Saturday, January 14, 2006

MacBook Pro = My VAIO replacement...

I have been considering the switch to Mac and the new machines have won me over. I am amazed at Apple's ability to innovate and continue to deliver excellent--both esthetically and technically--products. I bought my mini PCG-TR3AP sub-notebook VAIO which has a 12" screen for its 8 hour life on its extended battery. I've ordered my MacBook with an extra battery, so I should be able to match the 8 hours I get today (rated 4 hrs each)--and a cool Mac-only feature is the reserve power in the laptop. This allows the computer to stay alive in sleep mode during a battery-swap. That plus Mac's instant sleep equal a good experience from my point of view. The MacBook will be much bigger since they are only selling the 15" version as of today. But I'm looking forward to using it as an occasional media device. Front Row is the "right way" for a media computer to become useful in my house. The DVI out is also a nice option compared to my Sony's VGA. As far as productivity on is concerned: I do a considerable amount of development work--generally using Putty to my linux boxes--which will be no problem on the Mac. I've also been migrating off of MS-specific tools for some time--I'm using hosted applications where possible (Outlook -> Yahoo Mail). The last mile will be finding replacement for those few apps with no matching Mac equivalent MS Project, MS Money and Visio immediately come to mind, but I'm sure there will be more. I think making these trade-offs for an integrated Unix-based OS is a good one. I plan to migrate most (if not all) of my development work locally to the Mac. Besides performance, I'll be able to development offline and hopefully adopt some of the richer tools (that Cocoa MySQL front-end in the Ruby on Rails video looks slick) built for the Mac GUI. I will post anything interesting I discover on my transition. By the way, that does mean I have for sale one SONY VAIO notebook PC. Post a comment if you are interested in the details...

2 comments:

David Rupp said...

Jonathan,

You're going to love your Mac, if only because of not having to use PuTTY, Cygwin (shudder), et. al. But you'll find other reasons, especially since you're into Rails development. I keep my Windows laptop available in case I ever just gotta have Windows access, but that's becoming more and more rare.

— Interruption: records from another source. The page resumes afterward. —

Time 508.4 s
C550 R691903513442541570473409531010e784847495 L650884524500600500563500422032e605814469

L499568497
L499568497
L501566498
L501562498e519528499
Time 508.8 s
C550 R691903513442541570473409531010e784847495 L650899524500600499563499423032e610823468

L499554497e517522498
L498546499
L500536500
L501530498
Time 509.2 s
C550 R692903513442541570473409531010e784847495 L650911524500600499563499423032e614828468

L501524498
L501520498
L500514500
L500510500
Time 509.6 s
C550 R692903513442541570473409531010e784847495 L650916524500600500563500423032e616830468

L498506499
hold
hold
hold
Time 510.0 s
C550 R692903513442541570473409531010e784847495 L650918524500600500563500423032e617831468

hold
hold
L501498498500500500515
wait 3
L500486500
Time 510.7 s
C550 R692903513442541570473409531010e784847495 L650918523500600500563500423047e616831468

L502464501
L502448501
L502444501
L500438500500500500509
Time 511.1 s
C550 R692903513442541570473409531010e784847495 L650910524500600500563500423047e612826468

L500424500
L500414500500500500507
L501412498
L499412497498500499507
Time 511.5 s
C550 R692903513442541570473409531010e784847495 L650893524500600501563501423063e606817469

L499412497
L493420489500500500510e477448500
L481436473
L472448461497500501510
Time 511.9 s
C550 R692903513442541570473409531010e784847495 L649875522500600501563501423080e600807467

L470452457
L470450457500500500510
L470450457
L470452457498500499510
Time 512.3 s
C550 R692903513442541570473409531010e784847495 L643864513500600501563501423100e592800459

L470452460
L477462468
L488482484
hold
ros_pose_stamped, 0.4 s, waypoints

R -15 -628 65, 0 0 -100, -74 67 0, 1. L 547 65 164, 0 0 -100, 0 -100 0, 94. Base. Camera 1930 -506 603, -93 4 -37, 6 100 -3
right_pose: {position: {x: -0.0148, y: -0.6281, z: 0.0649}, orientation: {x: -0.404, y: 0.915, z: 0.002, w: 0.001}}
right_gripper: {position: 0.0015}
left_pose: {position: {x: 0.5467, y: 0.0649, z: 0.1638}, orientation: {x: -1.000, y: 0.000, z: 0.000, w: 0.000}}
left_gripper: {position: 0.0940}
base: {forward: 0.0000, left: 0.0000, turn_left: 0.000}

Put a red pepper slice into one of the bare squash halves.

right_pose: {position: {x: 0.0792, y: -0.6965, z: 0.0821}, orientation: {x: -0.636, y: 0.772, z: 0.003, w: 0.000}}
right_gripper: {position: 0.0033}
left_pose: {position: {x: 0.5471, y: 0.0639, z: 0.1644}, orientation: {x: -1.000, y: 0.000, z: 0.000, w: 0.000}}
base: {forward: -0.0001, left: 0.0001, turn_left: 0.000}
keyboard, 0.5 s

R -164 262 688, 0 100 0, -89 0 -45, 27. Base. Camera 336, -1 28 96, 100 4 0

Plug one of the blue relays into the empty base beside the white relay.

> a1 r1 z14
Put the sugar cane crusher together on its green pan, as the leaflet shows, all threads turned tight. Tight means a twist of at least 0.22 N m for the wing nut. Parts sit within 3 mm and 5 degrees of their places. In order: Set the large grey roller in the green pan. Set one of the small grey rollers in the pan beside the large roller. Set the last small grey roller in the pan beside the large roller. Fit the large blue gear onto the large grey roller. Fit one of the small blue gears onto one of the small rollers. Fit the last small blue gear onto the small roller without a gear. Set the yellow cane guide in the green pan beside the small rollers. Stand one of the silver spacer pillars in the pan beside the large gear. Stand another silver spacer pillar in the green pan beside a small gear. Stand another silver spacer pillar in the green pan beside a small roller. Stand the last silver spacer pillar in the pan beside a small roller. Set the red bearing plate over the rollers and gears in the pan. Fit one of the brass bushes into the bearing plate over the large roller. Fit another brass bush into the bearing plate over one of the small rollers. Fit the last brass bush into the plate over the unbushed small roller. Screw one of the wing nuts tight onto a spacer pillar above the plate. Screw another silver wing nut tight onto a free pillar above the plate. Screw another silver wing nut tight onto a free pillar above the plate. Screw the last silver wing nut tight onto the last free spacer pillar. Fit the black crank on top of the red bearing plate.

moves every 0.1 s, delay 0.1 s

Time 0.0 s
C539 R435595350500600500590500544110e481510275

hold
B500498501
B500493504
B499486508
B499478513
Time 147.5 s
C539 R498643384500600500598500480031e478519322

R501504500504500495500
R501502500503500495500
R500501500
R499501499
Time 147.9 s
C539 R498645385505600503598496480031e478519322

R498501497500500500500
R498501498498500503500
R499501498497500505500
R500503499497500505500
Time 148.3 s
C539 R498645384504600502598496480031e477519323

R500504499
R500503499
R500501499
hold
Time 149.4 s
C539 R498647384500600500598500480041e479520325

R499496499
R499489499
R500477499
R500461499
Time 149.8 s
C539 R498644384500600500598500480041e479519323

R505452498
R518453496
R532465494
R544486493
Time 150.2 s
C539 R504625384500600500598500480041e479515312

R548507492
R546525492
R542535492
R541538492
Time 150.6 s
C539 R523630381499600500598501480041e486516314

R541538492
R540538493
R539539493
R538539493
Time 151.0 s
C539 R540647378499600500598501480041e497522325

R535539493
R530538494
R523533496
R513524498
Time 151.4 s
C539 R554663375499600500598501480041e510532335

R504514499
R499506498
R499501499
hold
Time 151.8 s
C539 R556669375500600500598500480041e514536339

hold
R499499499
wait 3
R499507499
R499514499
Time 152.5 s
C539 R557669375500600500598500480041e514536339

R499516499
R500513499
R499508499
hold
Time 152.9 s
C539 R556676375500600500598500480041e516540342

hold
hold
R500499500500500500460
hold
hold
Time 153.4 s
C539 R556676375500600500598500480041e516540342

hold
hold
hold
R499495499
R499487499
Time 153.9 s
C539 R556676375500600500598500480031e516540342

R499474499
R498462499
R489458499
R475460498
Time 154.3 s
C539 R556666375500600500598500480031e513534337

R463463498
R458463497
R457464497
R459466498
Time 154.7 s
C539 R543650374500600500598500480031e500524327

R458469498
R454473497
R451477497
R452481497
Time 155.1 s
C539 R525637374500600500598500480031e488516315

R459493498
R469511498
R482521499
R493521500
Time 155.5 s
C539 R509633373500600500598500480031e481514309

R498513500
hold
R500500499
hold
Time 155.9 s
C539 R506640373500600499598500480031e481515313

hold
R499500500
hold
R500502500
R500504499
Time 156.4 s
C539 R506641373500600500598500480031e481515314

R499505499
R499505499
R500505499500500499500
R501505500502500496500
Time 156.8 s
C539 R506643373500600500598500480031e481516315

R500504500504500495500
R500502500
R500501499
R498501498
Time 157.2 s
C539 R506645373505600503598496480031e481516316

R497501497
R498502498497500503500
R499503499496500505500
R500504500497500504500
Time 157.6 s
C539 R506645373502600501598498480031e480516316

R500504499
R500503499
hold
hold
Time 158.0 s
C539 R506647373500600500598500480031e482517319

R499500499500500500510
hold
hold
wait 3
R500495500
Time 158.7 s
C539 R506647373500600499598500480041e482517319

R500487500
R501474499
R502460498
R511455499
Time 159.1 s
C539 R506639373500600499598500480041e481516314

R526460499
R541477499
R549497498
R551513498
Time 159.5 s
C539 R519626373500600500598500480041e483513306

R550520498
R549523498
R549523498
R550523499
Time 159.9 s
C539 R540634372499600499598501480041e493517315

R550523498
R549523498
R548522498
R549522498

You might want to consider Virtual PC for your PC-only programs. As long as you're not doing 3D graphics, your apps should be reasonably performant, especially on that dual-core. VPC will probably only be a stopgap solution for you, though. It won't be long before some enterprising hacker figures out how to dual-boot Windows on a MacBook. Then you'll be able to install Visio & Co. and get native performance.

Have fun with your new toy!

Jonathan Siegel said...

Thanks--I figured I would run VPC since I don't have many graphics-intense PC apps, but the more I think about it, I don't see any reason that Windows apps can't run in a native mode on the MacBook--like Wine on Linux... OK, a little search revealed the DarWine Project which is trying to do just that. It looks like they've reached a few milestones on Darwin x86, but nobody has tested it on the OS/X x86. I will definitely try it out whem my MacBook comes in.